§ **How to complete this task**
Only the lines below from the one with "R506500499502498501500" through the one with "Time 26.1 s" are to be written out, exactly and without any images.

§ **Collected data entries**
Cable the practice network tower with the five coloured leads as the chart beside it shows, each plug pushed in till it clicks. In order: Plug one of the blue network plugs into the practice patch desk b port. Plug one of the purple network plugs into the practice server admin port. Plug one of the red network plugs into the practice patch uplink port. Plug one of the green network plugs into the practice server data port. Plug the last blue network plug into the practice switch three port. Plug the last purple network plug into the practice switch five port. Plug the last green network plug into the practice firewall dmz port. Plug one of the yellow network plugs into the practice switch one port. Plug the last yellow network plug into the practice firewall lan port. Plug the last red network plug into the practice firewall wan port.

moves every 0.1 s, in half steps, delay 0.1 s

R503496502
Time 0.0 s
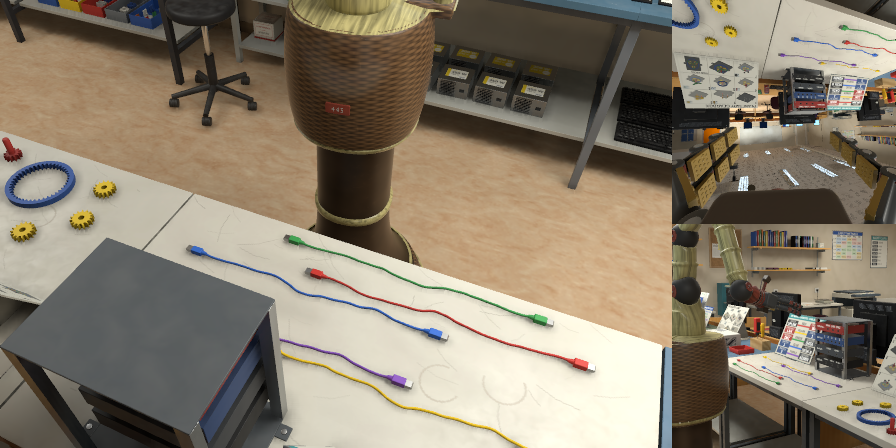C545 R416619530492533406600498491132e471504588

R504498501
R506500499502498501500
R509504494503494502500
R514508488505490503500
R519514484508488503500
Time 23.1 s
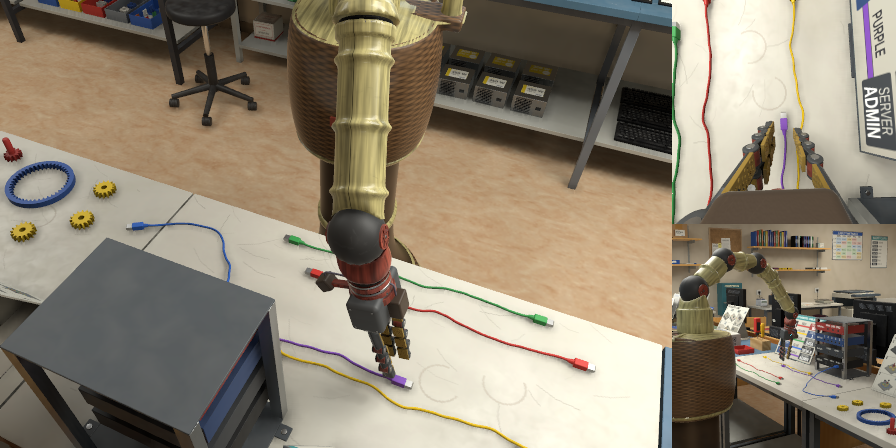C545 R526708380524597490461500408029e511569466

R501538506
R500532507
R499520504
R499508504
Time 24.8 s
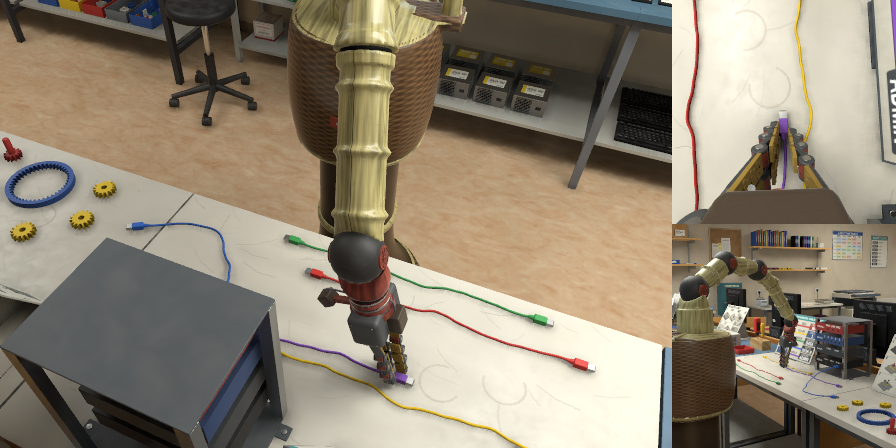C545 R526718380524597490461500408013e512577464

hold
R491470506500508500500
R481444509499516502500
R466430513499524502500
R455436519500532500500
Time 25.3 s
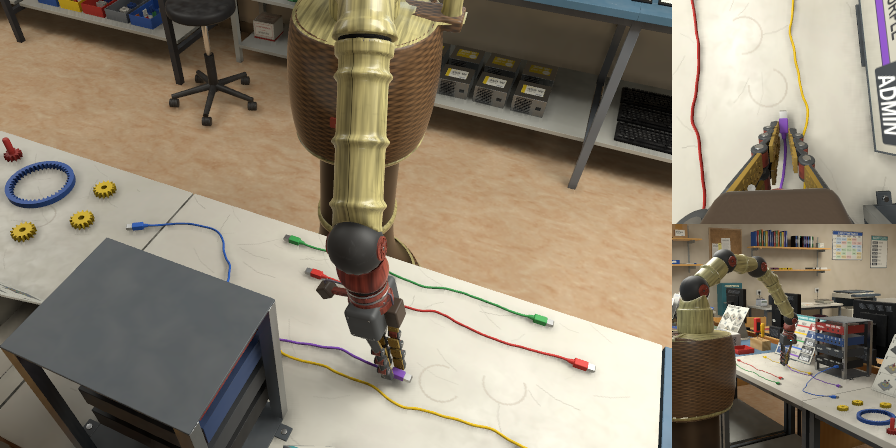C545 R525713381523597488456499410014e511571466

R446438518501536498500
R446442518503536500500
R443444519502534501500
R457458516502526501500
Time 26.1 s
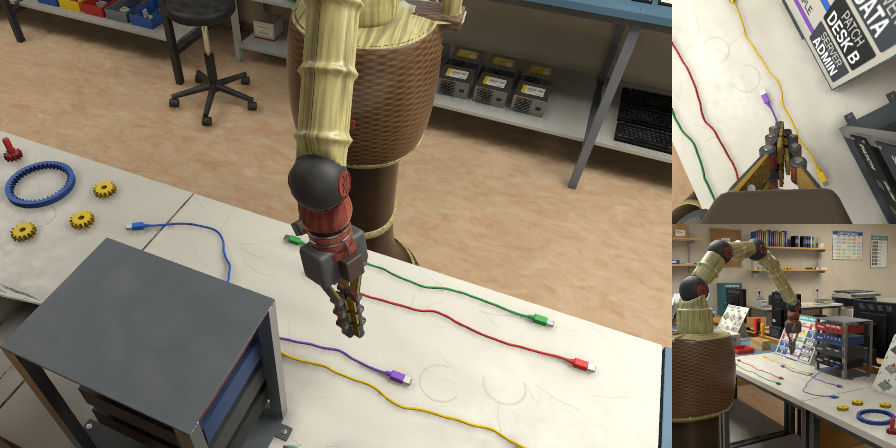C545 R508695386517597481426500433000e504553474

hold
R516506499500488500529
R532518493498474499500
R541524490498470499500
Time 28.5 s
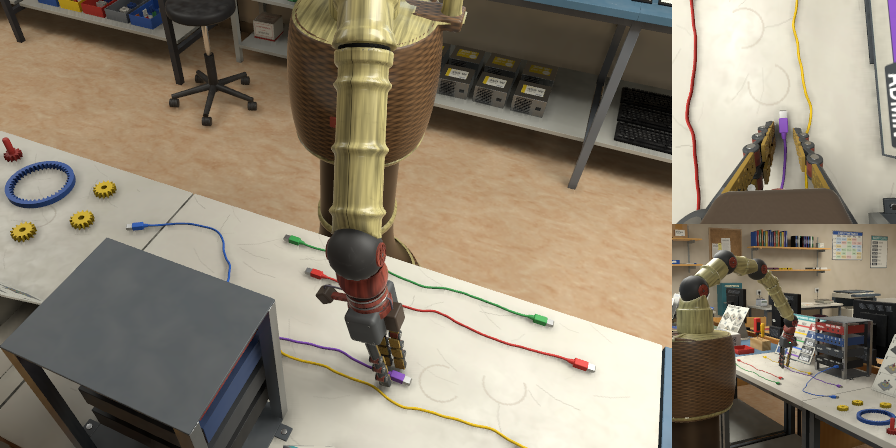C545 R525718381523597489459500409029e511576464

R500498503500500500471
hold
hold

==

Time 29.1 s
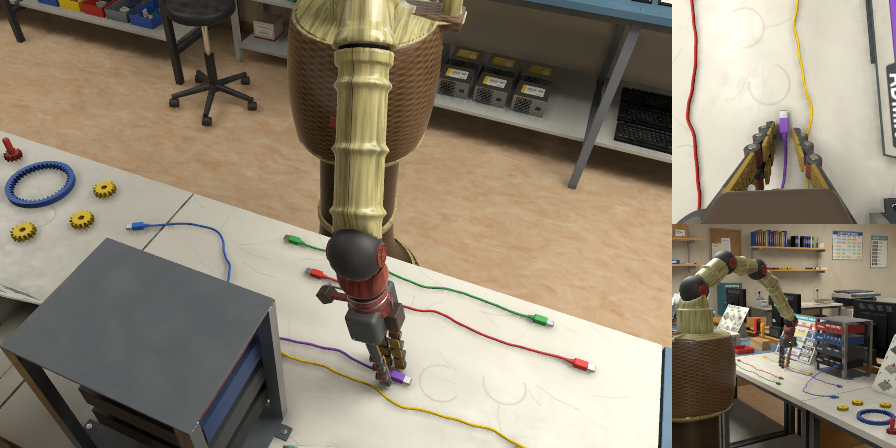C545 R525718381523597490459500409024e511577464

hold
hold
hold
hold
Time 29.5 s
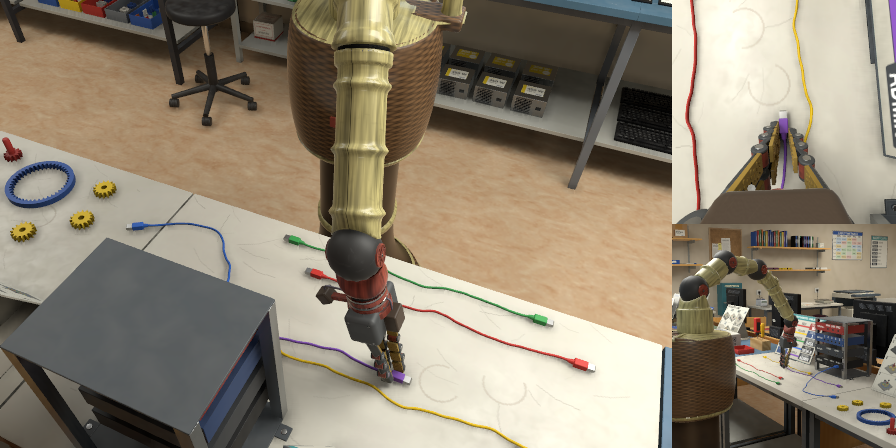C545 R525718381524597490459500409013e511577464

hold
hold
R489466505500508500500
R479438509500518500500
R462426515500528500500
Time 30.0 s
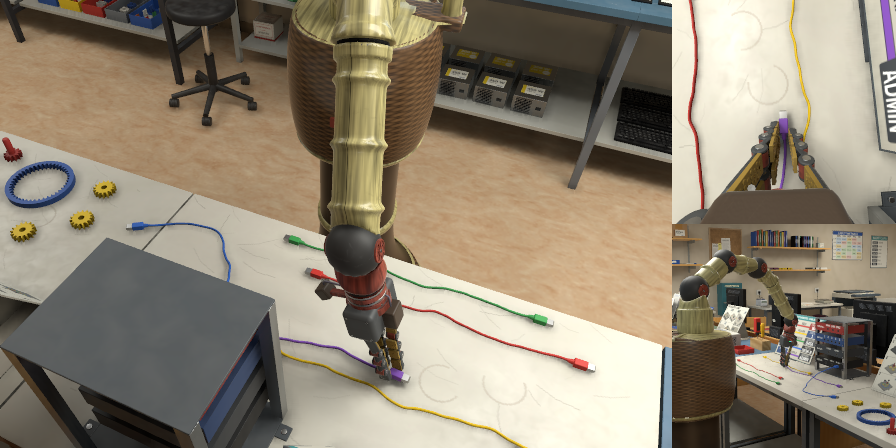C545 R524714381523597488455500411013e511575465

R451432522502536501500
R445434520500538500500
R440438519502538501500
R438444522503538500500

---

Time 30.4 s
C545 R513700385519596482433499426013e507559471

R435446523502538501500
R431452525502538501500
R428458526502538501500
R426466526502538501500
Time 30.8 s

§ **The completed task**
R506500499502498501500
R509504494503494502500
R514508488505490503500
R519514484508488503500
Time 23.1 s
C545 R526708380524597490461500408029e511569466

R501538506
R500532507
R499520504
R499508504
Time 24.8 s
C545 R526718380524597490461500408013e512577464

hold
R491470506500508500500
R481444509499516502500
R466430513499524502500
R455436519500532500500
Time 25.3 s
C545 R525713381523597488456499410014e511571466

R446438518501536498500
R446442518503536500500
R443444519502534501500
R457458516502526501500
Time 26.1 s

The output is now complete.